等了有一个钟点,际云果然赶到了。瑞方留他在宅里吃晚饭,二人一壁饮酒,一壁追叙已往的事。际云谈话之间,很感激老恩王,说:“这次若不亏他老人家格外关照,这场包封官司,是不易摆脱的。他老人家不但救了我的命,还应许替我筹款,弥补亏空。似这样天高地厚,粉身碎骨,也报答不了。”瑞方道:“老头子怎样替你筹款呢?”际云也不隐瞒,随将上项事,详细说知。瑞方道:“这可是大开方便之门,不知你已经做成了几号?”际云叹道:“四爷不要问了,我今年的流年太不利,干东东不着,干西西不顺,空辜负老人家一片美意,连一笔上万的生意,也寻不着。四爷做过多年封疆,各省的阔官,你认得最多。有什么机会,请替我撮合撮合,我们就沾了大光了。”瑞方点点头说:“你不要忙,我一定替你想法子。我如今问你,邮传部兴尚书,你可认得他吗?”际云道:“四爷说的可是兴显徽吗?”瑞方道:“正是此人。”际云道:“要论兴大人,确是我的老恩主。戊戌变政那一年,外边给我造谣言,硬说我是康党,替光绪爷采办西服。太后老佛爷大怒,几乎把我杀了。是我消息灵通,李得用二爷老早地给我送信,叫我急速逃生。我扮了一个扬州妇人模样,连夜逃出京城。在天津租界住了三天,风声更紧,我只身乘轮跑至上海。幸亏兴大人正做上海道,我在租界中,给他去了一封信,求他保护。他第二天便到租界来看我,说了许多安慰话。并嘱咐我,千万不可出名唱戏,他情愿把租界一所闲房,让给我住,并给我留下两千块钱零用,只是不准我唱戏。他说你一唱戏,我便没法子保护你了。因此我听了他的话,凡有来约的,一概拒绝。新舞台出到七千块钱一月,我全没敢应许。直住了一年多,花了兴大人足有两万多块钱。后来还是李二爷给我来信,说老佛爷的气已经消了,我才敢回北京。您请想,兴大人待我的好处,我今生今世,能够忘了他吗?”瑞方点点头说:“你可知道兴大人近来怎么样?”际云道:“许多日子未见了,听说他老人家近来心绪不佳。因为什么铁路国有的事,某省起了很大风潮,几乎闹成民变,因此摄政王爷说他办事操切,圣眷很不优隆。这事可是真的吗?”瑞方道:“怎么不是真的?眼看四川又要造反了,他要不及早想法子,只怕将来如火燎原。这个罪名,完全要坐在他一个人身上,你说可怕不可怕呢?”际云听了,很着急地问道:“四爷,你可有什么高明法子吗?”瑞方微微一笑,说:“我岂但有高明法子,还保管马到成功。老兴不但担不着不是,还能跟着露脸呢。”际云一听,忙再三催问,到底有什么高明主意。瑞方不慌不忙的,附在他耳边,告诉如此这般,准能将事情挽回过来。只是这穿针引线的人,必须你去做,方才不露痕迹。际云一力担当,说明天我便去寻兴大人。他吃罢饭告辞去了。

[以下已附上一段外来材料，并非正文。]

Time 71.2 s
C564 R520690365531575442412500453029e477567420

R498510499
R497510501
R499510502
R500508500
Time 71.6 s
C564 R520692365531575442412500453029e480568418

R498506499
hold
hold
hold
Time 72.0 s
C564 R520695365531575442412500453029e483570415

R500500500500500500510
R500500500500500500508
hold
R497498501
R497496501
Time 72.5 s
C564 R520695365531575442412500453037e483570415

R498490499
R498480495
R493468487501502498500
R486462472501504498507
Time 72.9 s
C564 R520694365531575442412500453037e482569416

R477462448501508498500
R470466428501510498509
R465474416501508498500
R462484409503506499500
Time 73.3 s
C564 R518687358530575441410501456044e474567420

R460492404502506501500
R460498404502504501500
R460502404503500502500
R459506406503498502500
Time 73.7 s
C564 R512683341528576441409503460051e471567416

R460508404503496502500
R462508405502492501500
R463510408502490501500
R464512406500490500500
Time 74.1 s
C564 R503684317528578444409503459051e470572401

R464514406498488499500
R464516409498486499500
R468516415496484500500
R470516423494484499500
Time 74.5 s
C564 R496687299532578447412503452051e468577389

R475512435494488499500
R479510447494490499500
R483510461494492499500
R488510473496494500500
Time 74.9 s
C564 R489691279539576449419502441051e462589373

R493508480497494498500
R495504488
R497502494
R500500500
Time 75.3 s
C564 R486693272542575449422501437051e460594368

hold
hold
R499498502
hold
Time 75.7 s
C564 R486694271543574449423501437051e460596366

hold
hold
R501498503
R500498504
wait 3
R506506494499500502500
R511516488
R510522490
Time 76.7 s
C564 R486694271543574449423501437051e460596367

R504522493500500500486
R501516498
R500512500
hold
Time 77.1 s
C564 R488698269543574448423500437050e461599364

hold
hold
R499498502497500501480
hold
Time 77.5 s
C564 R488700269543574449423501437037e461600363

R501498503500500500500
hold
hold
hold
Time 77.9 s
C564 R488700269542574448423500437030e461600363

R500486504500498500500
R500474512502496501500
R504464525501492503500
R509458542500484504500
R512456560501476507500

第二天果然去寻兴显徽,当日晚间,便喜滋滋地来见瑞方。一见面,就深深请安,说恭喜四爷,指日就要高升了。瑞方见他这样,心里明白一定是兴尚书那边,有什么好音。虽然面子上故作镇定,却早已喜形于色。忙问际云:“什么事情值得贺喜?”际云道:“昨天四爷说的话,我今天全对兴大人说了。他也很以为然,说这件事非瑞四爷出马,不容易解决。我很想将他举出来,前去收拾一切。但是这其间有许多难处,我虽说是邮传部尚书,但是起用废员,还得内阁做主。老恩王那一关,很不易通过,自要将他打点好了,别人全好办。余中堂是聋子的耳朵,不管闲事;拉中堂同瑞四爷,是多年老同事,也不至作梗;只要恩王认可了,我就专折保荐,也不要他一个钱。四爷请想,兴大人说出这样话来,这件事不就算成了吗?”瑞方道:“难得你替我这样为力,事成之后,我一定重重地谢你。”际云道:“这话太远了,我给四爷奔走,这是分内的事,说不到谢字。”瑞方道:“好好,但是老恩王这一关,可有什么法子想呢?”际云大笑道:“怎么四爷把我昨天的话全忘记了?”瑞方不觉恍然大悟。若问际云有什么妙法,且看下回分解。